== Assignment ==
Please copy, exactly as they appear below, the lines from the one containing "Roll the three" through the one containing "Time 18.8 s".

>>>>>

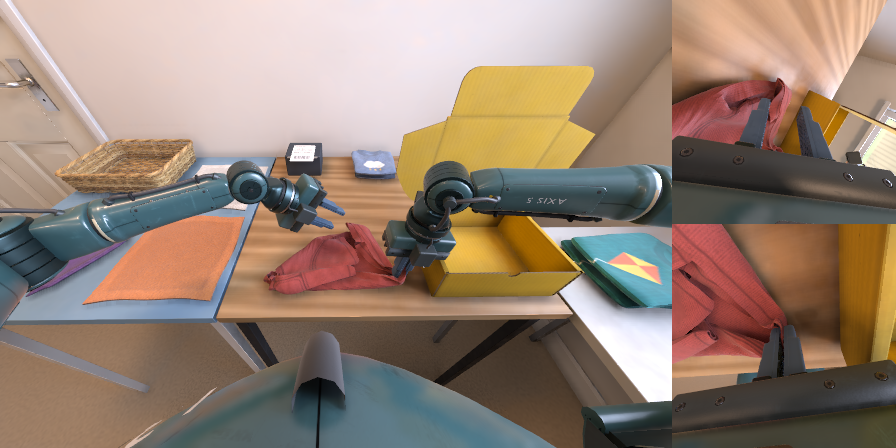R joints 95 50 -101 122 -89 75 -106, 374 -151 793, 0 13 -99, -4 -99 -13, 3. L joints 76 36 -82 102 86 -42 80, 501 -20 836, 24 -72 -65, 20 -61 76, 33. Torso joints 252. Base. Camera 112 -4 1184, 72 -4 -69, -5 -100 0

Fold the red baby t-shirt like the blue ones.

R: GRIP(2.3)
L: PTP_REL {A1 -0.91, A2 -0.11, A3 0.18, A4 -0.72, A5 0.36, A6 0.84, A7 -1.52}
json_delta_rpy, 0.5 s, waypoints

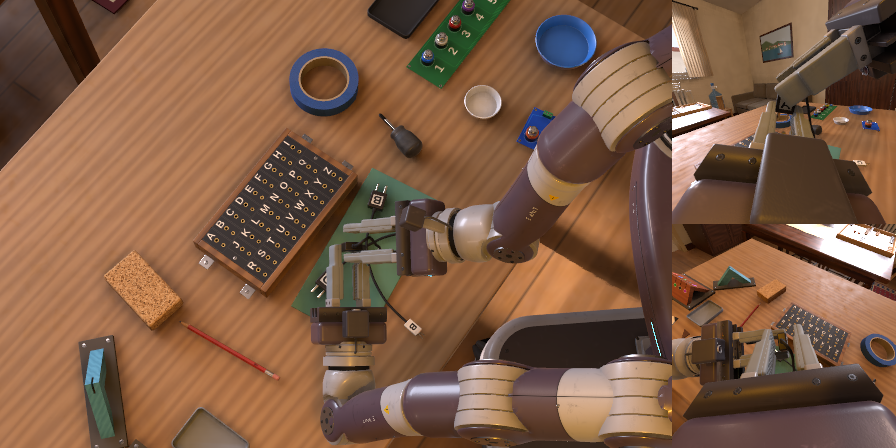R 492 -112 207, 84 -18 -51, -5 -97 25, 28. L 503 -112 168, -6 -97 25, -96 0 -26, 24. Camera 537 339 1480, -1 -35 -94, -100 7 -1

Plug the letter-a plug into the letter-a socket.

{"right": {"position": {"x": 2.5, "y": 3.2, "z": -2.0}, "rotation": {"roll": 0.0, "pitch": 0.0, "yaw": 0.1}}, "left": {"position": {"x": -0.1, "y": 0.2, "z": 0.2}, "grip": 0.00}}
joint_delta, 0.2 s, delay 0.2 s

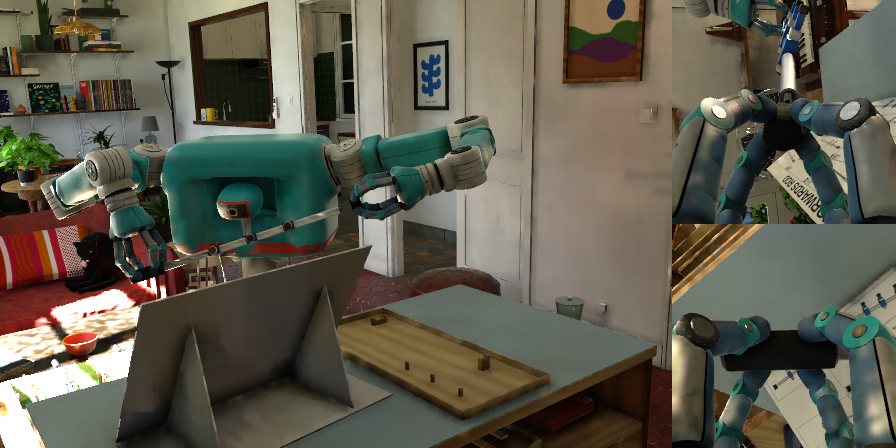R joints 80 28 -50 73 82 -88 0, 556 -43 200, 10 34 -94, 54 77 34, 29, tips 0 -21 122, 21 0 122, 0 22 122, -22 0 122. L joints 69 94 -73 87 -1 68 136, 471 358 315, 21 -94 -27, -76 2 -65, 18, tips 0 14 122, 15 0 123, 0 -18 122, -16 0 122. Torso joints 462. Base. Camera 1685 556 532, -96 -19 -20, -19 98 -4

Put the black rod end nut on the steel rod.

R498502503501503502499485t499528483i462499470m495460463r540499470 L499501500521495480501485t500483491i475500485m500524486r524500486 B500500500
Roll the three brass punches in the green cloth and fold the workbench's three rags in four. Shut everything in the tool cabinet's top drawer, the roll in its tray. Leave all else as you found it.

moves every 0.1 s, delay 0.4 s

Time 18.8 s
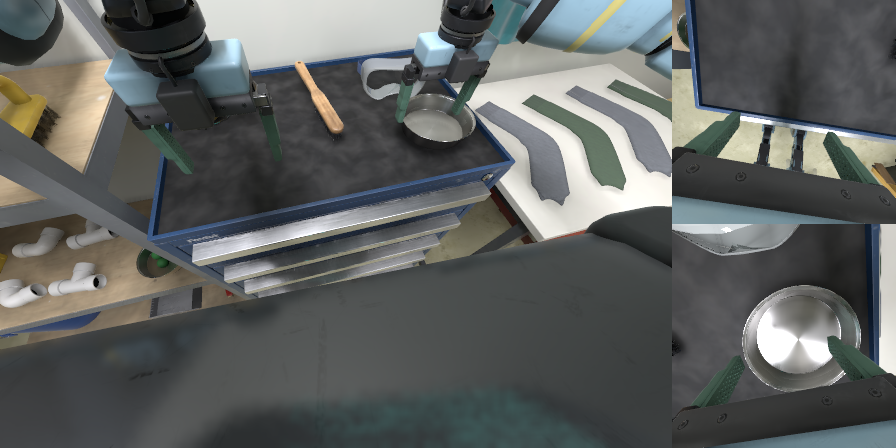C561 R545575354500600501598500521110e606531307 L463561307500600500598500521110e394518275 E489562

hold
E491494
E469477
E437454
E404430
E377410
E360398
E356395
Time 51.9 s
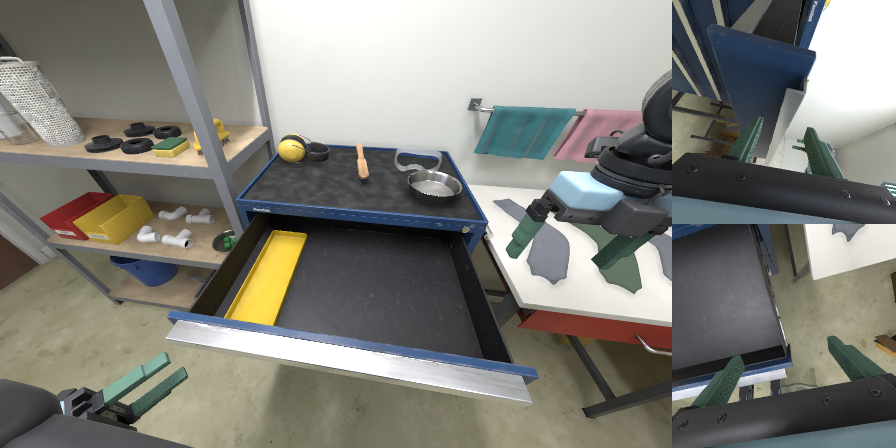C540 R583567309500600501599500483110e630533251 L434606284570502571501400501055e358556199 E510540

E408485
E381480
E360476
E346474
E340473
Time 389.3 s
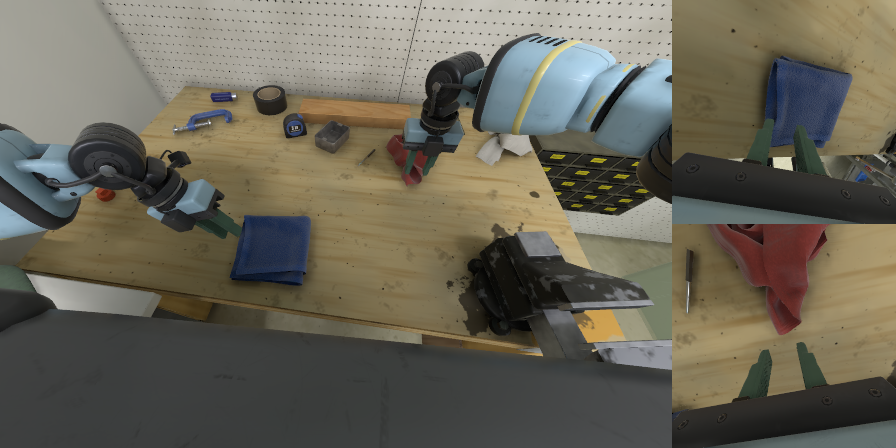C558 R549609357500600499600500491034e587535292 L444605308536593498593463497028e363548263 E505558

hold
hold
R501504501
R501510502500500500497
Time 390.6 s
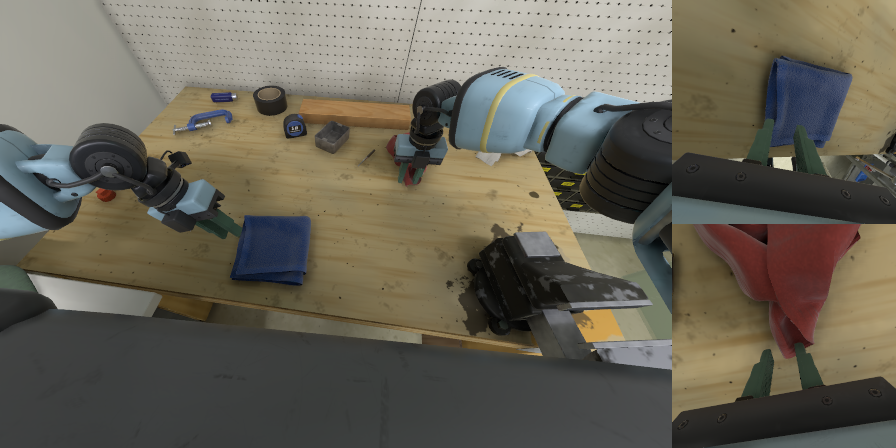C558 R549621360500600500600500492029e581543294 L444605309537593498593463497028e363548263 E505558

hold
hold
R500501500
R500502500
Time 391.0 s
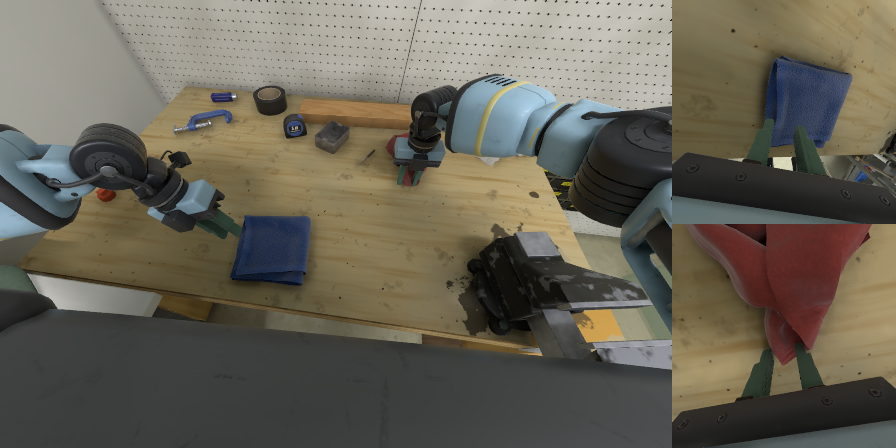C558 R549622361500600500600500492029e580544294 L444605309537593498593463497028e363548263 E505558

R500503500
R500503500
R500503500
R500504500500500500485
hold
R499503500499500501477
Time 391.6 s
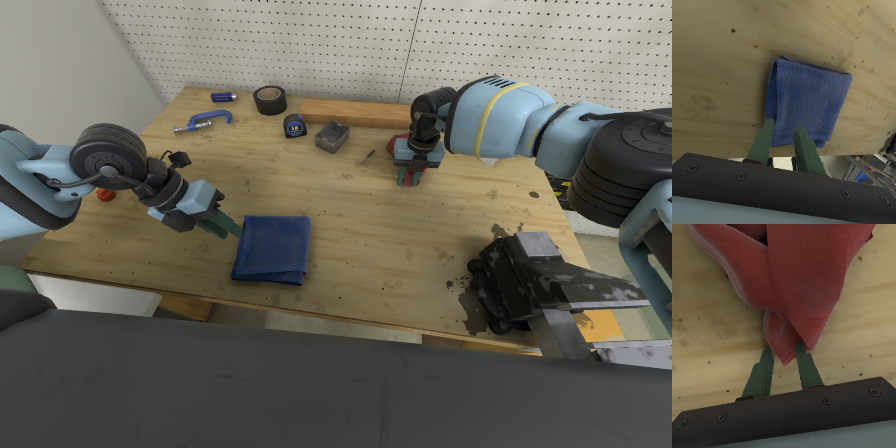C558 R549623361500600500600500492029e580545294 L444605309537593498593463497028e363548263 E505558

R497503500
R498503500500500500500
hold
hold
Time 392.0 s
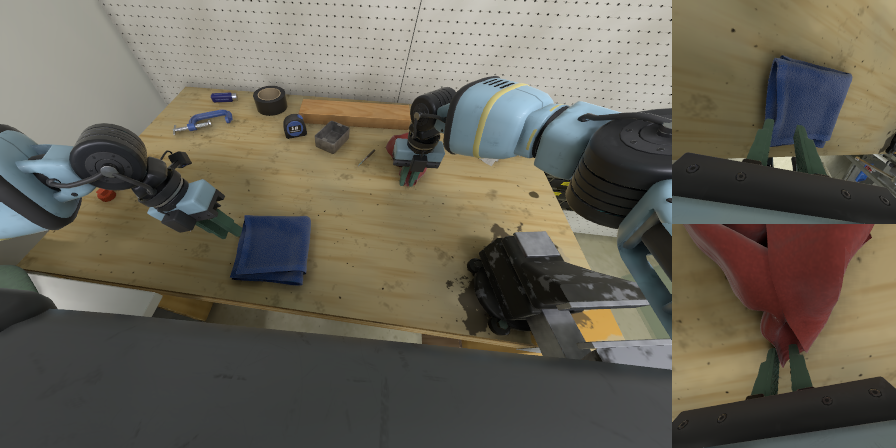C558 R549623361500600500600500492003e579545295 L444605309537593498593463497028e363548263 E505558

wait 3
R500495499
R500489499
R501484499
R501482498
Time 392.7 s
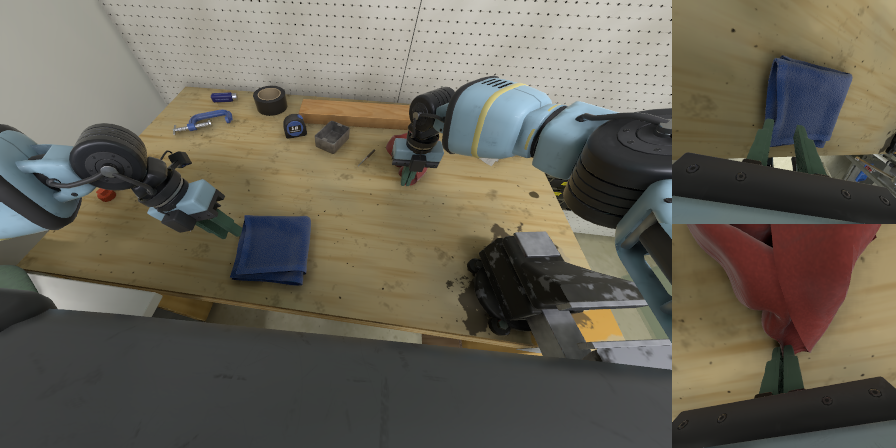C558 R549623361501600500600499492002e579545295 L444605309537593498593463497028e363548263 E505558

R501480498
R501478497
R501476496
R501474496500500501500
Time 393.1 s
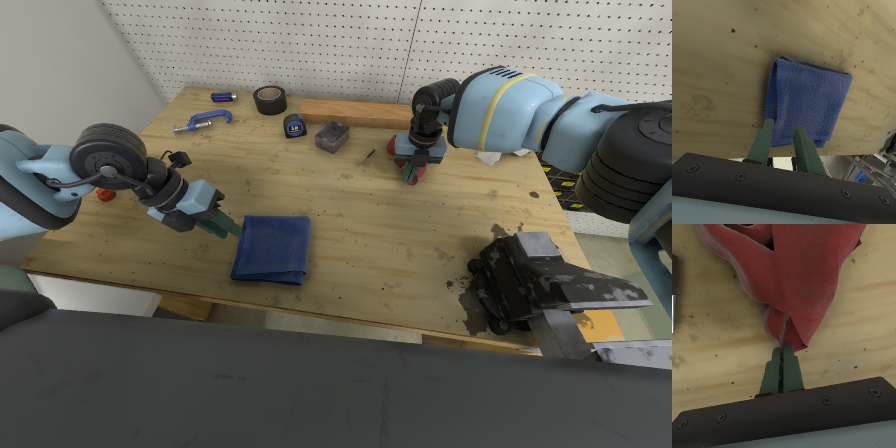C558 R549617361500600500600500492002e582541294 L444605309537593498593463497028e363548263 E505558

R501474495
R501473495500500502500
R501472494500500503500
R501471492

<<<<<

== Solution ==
Roll the three brass punches in the green cloth and fold the workbench's three rags in four. Shut everything in the tool cabinet's top drawer, the roll in its tray. Leave all else as you found it.

moves every 0.1 s, delay 0.4 s

Time 18.8 s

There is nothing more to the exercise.